Cask Marque to widen reach with new ‘All Beer’ accreditation

By Claire Churchard

- Last updated on GMT

Bar smarts: knowledgeable staff behind the bar encourage repeat business
Bar smarts: knowledgeable staff behind the bar encourage repeat business

Related tags Cask marque Beer

Quality accreditation service Cask Marque plans to widen its reach beyond cask ale with a new ‘All Beer’ accreditation scheme for beers on draught, The Morning Advertiser has learned.

Unveiled as part of the organisation’s five-year plan, the All Beer accreditation will help consumers identify pubs that serve high-quality beer in a glass.

The new certification will be totally separate from the existing craft beer scheme but will enable accredited premises to display a plaque outside that is similar to the well-known Cask Marque sign.

To obtain the award, pubs will need to have trained bar staff, a trained cellar manager, a four or five-star rating on ‘Scores on the Cellar Doors’ and provide high-quality beer in a glass. The level of training required for cellar management and bar staff will be set at level 2 in the Beer Education Alliance (BEA) programme, Cask Marque said.

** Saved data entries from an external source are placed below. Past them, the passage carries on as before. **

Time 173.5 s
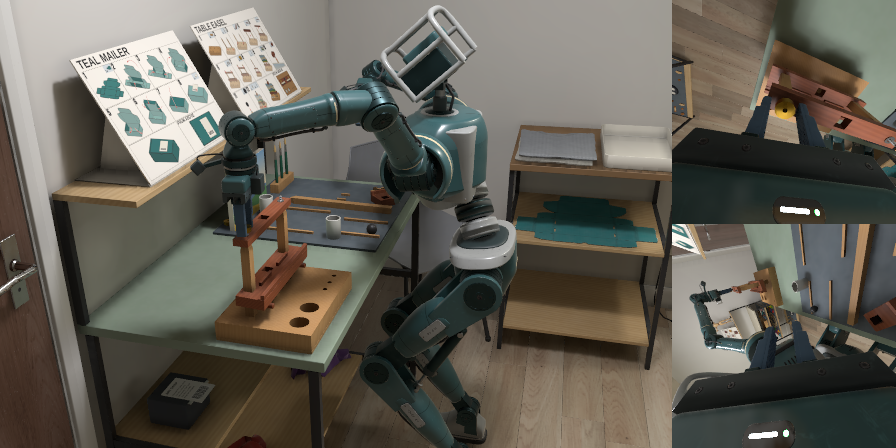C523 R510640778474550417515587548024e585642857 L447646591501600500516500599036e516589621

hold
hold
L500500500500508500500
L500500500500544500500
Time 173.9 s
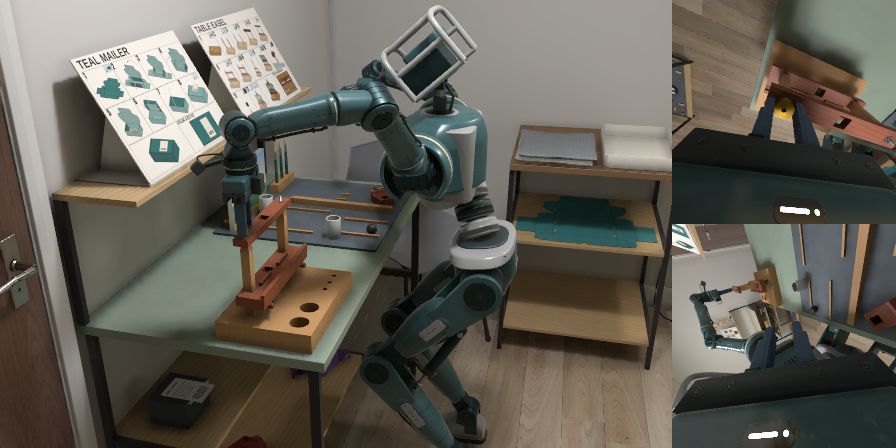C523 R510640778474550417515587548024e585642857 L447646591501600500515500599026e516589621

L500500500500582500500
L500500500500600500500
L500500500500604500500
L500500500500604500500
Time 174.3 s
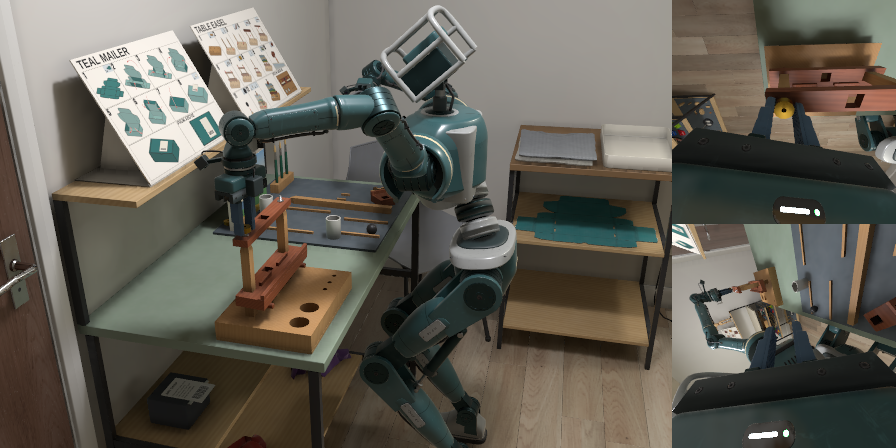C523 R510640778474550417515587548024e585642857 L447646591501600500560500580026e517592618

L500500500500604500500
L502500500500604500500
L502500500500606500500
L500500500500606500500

Training is a key part of the new accreditation and the awarding body is working with the BEA to certify training providers to deliver it using a blend of e-learning and classroom courses. Ultimately there will be four levels of training culminating in a ‘Master of Beer’ qualification.

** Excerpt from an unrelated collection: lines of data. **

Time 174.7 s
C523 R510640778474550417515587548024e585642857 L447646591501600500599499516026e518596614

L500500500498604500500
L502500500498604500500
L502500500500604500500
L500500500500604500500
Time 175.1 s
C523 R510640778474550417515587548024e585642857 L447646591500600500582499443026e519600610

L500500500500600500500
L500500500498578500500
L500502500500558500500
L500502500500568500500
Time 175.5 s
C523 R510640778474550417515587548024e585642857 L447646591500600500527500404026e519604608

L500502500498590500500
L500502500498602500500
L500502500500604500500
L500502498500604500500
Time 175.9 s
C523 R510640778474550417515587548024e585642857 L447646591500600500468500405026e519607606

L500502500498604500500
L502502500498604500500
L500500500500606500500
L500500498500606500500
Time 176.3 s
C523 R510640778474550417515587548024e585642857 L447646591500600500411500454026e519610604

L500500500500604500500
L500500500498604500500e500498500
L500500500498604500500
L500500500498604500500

The cost for level 1 training will be £150 plus VAT per year for each pub to use it for as many staff as required. Cask Marque said: “This alleviates the issue of training new staff and the common criticism ‘why train when staff leave?’.” The body said: “Working on an average of 15 bar staff engaged over a 12-month period, this is a cost of £10 a head, so we feel this is very financially viable given the benefits derived.” For level 2, training is likely to be two full days of classroom training, which will cost around £100 per head per day, the body said.

Data from The Cask Report 2016​ showed that having more knowledgeable staff behind the bar who can talk to customers about different beers encouraged repeat business (50% of customers), longer visits (31%) and recommendations to friends (6%).

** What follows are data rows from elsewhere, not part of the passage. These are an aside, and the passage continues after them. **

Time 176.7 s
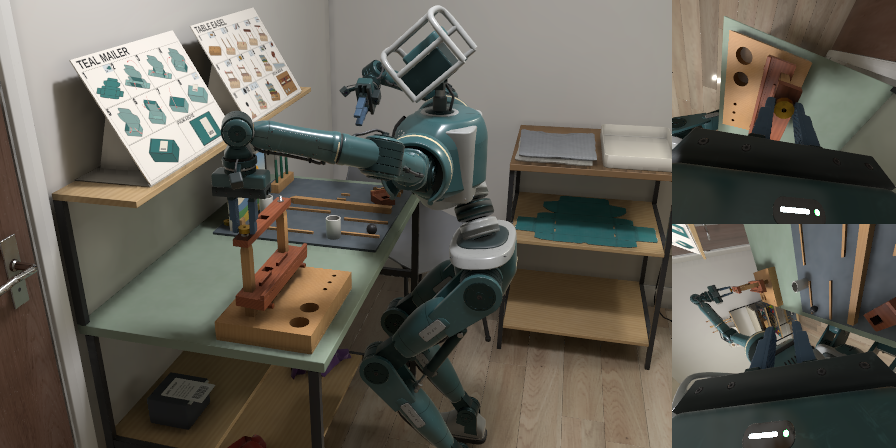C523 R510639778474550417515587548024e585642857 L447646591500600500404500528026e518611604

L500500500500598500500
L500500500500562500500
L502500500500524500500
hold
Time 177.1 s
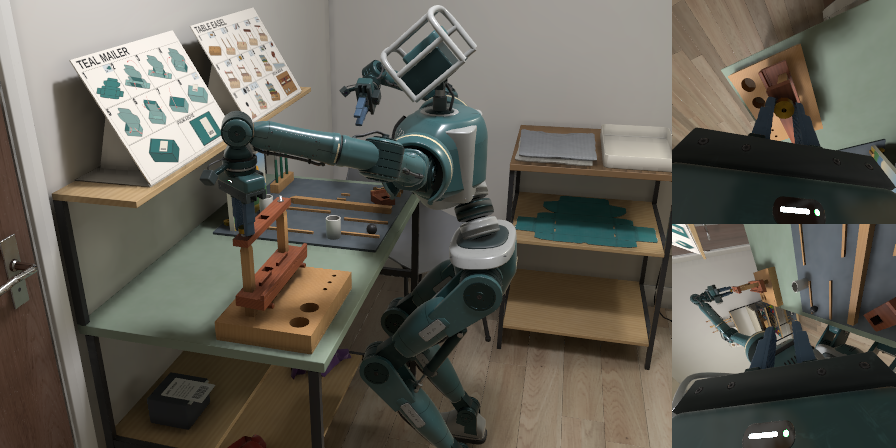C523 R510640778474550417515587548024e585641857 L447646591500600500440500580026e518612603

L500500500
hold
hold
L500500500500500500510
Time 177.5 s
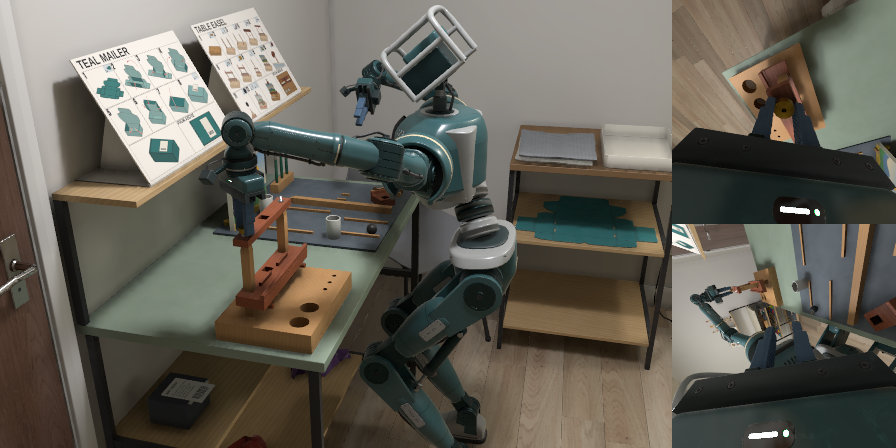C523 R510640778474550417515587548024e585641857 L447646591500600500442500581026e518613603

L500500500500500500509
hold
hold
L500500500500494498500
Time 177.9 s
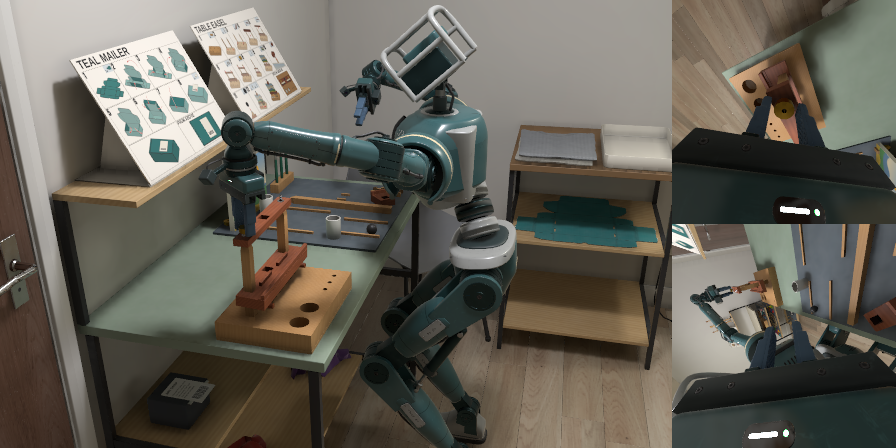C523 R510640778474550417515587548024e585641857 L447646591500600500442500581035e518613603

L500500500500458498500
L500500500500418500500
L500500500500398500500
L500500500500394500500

Cask Marque director Paul Nunny said: “The business case is clear, more knowledgeable staff mean customers are more likely to stay for another drink, and come back with friends.”

Nunny also said that the All Beer-related training will be open to consumers and people working in the off-trade as well as on-trade employees to widen understanding and awareness of the importance of good quality beer.

The body is in talks with CAMRA about developing the consumer training and said that the off-trade training will be similar to the Wine & Spirit Education Trust formula.

Cask Marque said it plans to trial the training courses with five pubcos in early 2018 before it becomes more widely available.

A decision on whether to include cider or bottled and canned beers under the All Beer scheme is still being discussed and Cask Marque said it welcomed feedback on this area. 

The independent accreditation body has also taken over Cyclops​, the beer tasting note scheme, to continue its development and future growth and the body is set to relaunch its CaskFinder app with a new cask ale pump clip recognition function and Ale Trail locator.